На следующее утро после того как мы с Клер сначала узрели его, развалившегося и клевавшего носом в лондонском поезде, а затем, проходя по улицам нашего опустевшего города, услышали позади шаги, его шаги, как нам подумалось, Клер Бейз безмятежно читала газету, когда я вошел к ней в кабинет на Катт-стрит за двадцать минут до условленного времени. (Она отворила дверь, заложив пальцем страницу. Не поцеловала меня.) У нее был такой вид, словно она вполне выспалась, а я всю ночь почти не смыкал глаз, так что не смог подыскать вводных формулировок, перед тем как задать вопрос, который задавал себе много-много раз в течение бессонной ночи (сказала она Теду или не сказала о том, что вчера ночью была в Рединге).
– Разумеется, нет, да он и не спрашивал.
– Ты с ума сошла. Тем хуже. Если еще не знает, непременно узнает от Рука.
– От самого Рука не узнает. Они едва знакомы.
– Здесь все едва знакомы друг с другом, но это никому не мешает заговаривать с кем попало в любое время и выкладывать все, что взбредет в голову. Этому Руку достаточно было просто встретить Теда сегодня утром в коридоре либо на улице. «Да, кстати, передайте супруге, что я собрался вчера вечером предложить ей место в моем такси, довезти от вокзала до дома. Мы приехали в одном и том же вагоне из Рединга, но она вышла так быстро, что я не успел предложить. Как бы то ни было, полагаю, ее проводил наги испанский кабальеро. Он прекрасно воспитан, этот испанский кабальеро, нам случалось перекидываться парой фраз». Вполне достаточно, чтобы заготовить список вопросов, и не знаю, как ты ответишь.
– Какие вопросы? Тед редко задает вопросы. Ждет, чтобы я сама рассказала. Можно не беспокоиться.
Беспокоиться за нее всегда приходилось мне. Я исполнял свою роль, а иногда, заодно, исполнял и роль Клер Бейз. Сейчас я играл все три роли: свою роль, ее роль и роль Эдварда Бейза – или ту, которой сам Эдвард Бейз, если верить его жене, не играл.
– Какие вопросы? «Что ты вчера делала в Рединге с нашим испанским кабальеро? Откуда вы ехали? Почему вы так спешили на вокзале? Вас видел Рук. Почему ты не сказала мне, что едешь в Рединг? Почему не сказала, что была в Рединге? Рук тебя видел. Рук. Рединг».
– Как-нибудь выкручусь.
– Выкрутись сейчас. Скажи мне, как бы ты ответила на эти вопросы. Вопросы конкретные, простые, супружеские.

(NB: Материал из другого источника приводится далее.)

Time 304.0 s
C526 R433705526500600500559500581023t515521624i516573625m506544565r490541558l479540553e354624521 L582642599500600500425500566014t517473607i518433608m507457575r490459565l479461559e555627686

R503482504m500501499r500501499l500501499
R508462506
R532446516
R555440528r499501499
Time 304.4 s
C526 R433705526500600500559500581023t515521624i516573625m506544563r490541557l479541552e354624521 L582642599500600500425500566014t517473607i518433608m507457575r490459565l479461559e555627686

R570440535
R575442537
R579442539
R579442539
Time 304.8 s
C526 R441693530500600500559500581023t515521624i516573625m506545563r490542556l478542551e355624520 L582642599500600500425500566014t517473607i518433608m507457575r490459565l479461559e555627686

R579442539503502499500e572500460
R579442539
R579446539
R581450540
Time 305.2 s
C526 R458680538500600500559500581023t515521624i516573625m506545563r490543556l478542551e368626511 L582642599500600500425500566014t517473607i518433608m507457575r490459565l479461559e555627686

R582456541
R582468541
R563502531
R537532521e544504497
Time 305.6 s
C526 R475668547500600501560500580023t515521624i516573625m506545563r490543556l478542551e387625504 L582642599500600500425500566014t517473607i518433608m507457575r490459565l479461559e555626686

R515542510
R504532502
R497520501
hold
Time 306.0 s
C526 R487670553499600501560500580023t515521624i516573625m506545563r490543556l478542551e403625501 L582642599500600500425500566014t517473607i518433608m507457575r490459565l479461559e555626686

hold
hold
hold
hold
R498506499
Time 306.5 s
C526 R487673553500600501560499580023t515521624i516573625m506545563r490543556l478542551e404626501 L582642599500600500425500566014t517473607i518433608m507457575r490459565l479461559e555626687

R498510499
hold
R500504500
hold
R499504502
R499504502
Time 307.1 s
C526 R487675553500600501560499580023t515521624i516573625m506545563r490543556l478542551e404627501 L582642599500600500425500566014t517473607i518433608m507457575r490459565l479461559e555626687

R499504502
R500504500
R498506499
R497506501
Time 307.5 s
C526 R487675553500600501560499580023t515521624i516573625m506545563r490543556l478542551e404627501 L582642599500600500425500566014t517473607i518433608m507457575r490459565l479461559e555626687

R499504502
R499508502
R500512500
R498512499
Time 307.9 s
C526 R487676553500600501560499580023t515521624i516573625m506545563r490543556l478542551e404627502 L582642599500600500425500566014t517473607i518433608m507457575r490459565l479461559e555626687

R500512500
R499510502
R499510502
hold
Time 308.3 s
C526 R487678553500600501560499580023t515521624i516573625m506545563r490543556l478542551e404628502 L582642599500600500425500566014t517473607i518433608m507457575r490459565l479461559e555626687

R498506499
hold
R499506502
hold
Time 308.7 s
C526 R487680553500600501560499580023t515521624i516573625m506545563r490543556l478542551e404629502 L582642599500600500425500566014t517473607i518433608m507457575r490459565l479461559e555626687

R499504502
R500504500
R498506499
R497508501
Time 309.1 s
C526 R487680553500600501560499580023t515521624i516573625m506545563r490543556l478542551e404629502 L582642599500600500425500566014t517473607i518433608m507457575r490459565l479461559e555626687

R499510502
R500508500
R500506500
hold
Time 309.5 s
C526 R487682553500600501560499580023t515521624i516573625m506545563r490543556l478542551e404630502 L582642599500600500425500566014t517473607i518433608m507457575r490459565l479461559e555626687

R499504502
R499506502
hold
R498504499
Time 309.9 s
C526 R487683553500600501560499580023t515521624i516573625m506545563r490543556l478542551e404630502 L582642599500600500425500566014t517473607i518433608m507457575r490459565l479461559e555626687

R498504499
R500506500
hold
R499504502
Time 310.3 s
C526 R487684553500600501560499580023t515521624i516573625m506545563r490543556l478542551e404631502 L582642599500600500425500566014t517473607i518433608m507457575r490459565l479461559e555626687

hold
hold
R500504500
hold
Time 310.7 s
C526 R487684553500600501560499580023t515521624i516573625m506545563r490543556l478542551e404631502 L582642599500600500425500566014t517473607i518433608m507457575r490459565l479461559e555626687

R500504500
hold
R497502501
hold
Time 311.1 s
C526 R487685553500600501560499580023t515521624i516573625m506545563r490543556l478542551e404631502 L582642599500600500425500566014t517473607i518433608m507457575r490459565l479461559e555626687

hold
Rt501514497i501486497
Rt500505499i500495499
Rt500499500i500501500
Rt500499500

Клер Бейз была, как всегда, без туфель. Перед моим приходом она сидела, видимо, за письменным столом с газетой в руках (так и не вынула указательного пальца, которым заложила страницу; я подумал, что она там нашла такого интересного), а я стоял, упершись локтями в стекло окна перед ее столом. Оттуда мне видны были ступни, кончики пальцев казались темнее от темных ее колготок, от более плотной части, прикрывавшей пальцы (как там это называется, мысок, что ли?). Ступни, выглядывавшие из-под стола, упирались в ковровую ткань. Меня тянуло потрогать темные пальцы, но в любой момент мог войти Эдвард Бейз или Кромер-Блейк. Клер Бейз видела меня против света. В другой руке держала сигарету. Пепельница стояла на дальнем конце стола.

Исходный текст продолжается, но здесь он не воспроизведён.